Backup procedures

Backup procedures

Regulatory Purpose and Position in the ICT Risk Management Framework

Article 12 DORA establishes a mandatory, formalised set of backup procedures designed to ensure:

  • restoration of ICT systems and data with minimal downtime,
  • limited business disruption,
  • minimal data loss, and
  • preserved availability, authenticity, integrity and confidentiality of data during and after activation.

Backup procedures form a core element of the ICT response and recovery capabilities and are required to be fully embedded into the ICT risk management framework under Article 6(1)–(3) DORA.

They must operate in close alignment with:

  • incident detection (Article 10),
  • business continuity and recovery planning (Article 11),
  • data and system security (RTS RMF Article 11),
  • logging, operations, and ICT asset management.

Required Content and Scope of Backup Procedures

Backup procedures must be developed, documented, and kept current, covering the full lifecycle of backup operations for all relevant ICT systems and data.

Specification of Data in Scope

Backup procedures must explicitly define:

  • which datasets are subject to backup,
  • which ICT systems, databases, applications and platforms require backup,
  • the classification and criticality level of each dataset (availability, confidentiality, integrity requirements),
  • which datasets or systems are excluded, and the rationale for such exclusions.

The scope must reflect the criticality mapping under Article 8(1) DORA.


Minimum Backup Frequency

Backup frequency must be:

  • based on the criticality of information, and
  • based on the confidentiality level of the data.

This implies a risk-based backup schedule, typically including differentiated frequencies such as:

  • real-time or near-real-time replication for critical functions,
  • daily incremental backups for important functions,
  • weekly/monthly backups for non-critical systems,
  • geographically diverse or offsite backup for resilience.

Restoration and Recovery Procedures

Backup procedures must integrate and reference the organisation’s broader restoration and recovery capability:

  • detailed steps for restoring ICT systems, configurations, and datasets,
  • instructions for validating the integrity and completeness of restored data,
  • recovery sequencing and dependencies (e.g., infrastructure → middleware → application → data),
  • explicit alignment with RTO (Recovery Time Objective) and RPO (Recovery Point Objective) expectations from the ICT BCP (RTS RMF Article 24).

Activation Controls for Backup Systems

Article 12(2) requires backup systems to be configured so that activation:

  • does not compromise network or information system security,
  • does not reduce data availability,
  • does not impact authenticity, integrity or confidentiality of data.

Backup environments must be hardened, access-controlled, and monitored to prevent compromise during high-stress restoration scenarios.

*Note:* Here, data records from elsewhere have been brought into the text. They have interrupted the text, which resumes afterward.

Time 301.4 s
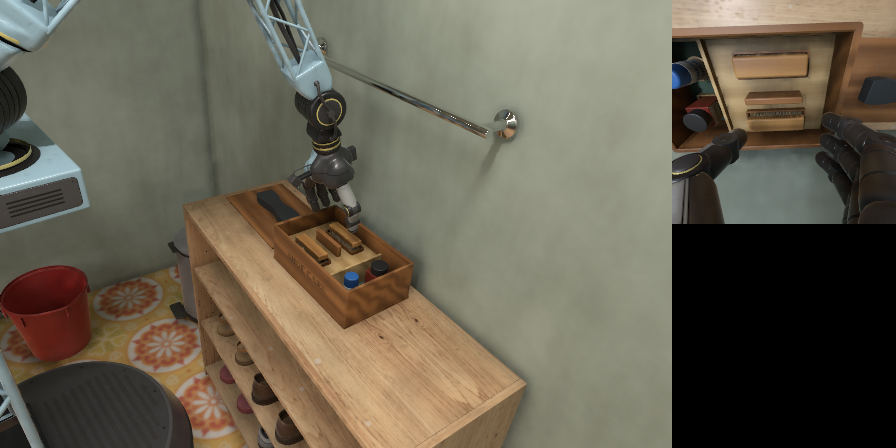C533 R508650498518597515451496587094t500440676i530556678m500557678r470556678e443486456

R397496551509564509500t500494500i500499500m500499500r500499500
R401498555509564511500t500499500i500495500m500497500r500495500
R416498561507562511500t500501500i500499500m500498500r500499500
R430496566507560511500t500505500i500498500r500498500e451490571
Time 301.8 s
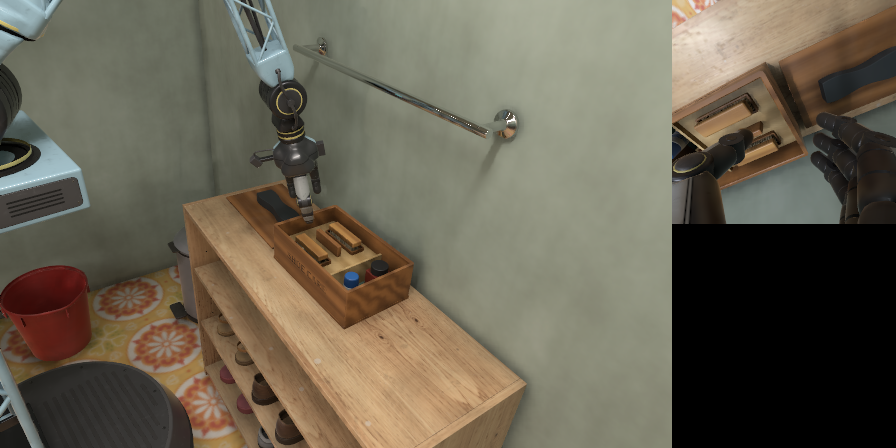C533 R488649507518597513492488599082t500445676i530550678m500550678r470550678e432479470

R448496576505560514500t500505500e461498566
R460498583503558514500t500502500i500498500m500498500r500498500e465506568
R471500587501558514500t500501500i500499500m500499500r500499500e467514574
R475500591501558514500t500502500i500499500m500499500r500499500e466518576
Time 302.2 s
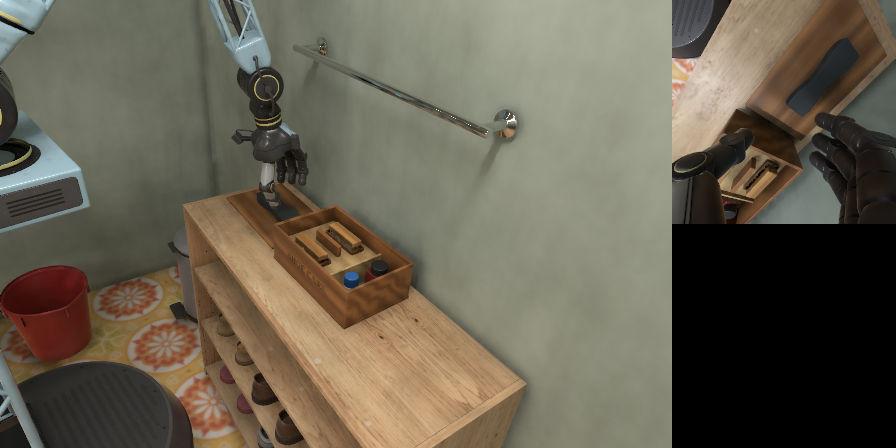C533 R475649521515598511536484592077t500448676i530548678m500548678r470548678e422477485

Required Technical and Organisational Measures

The backup procedures must include:

Technical Controls

  • secure backup storage (immutable storage, encryption, logical isolation),
  • encryption of backups at rest and in transit,
  • segregation of backup networks or repositories,
  • versioning and retention policies,
  • integrity-checking and checksum validation mechanisms,
  • access restrictions aligned with Article 21 RTS RMF (Access Control).

Organisational Controls

  • documented roles and responsibilities for backup execution, approval, verification,
  • multi-person controls for restoration of critical systems,
  • documented change control for backup schedules, storage locations, procedures,
  • alignment with outsourcing policy for backup processes supported by third-party providers.

Testing Requirements

Article 12(2) requires periodic testing of:

  • backup procedures, and
  • restoration and recovery procedures and methods.

Testing must confirm:

  • backups can be successfully restored within the defined RTO/RPO,
  • restored data maintains integrity and confidentiality,
  • controlled activation of backup systems does not compromise ICT security,
  • staff are capable of executing restorations during real events.

Tests must be:

  • risk-based,
  • documented,
  • evidenced,
  • aligned with ICT BCP testing under Article 11(6) DORA and RTS RMF Article 25.

Findings must feed into:

  • the annual ICT risk management framework review (Article 6(5)),
  • the incident management continuous improvement cycle (Article 17 DORA),
  • and the ICT internal audit plan (Article 6(6) and Article 5(2)(f) DORA).

Governance and Oversight

In accordance with Article 5(2)(e) and Article 6 DORA:

  • the management body must approve and periodically review backup procedures,
  • the ICT risk management function must monitor backup effectiveness and residual risks,
  • internal audit must periodically assess design and operating effectiveness of backup controls.

All evidence, logs, and test results must be readily accessible for supervisory review.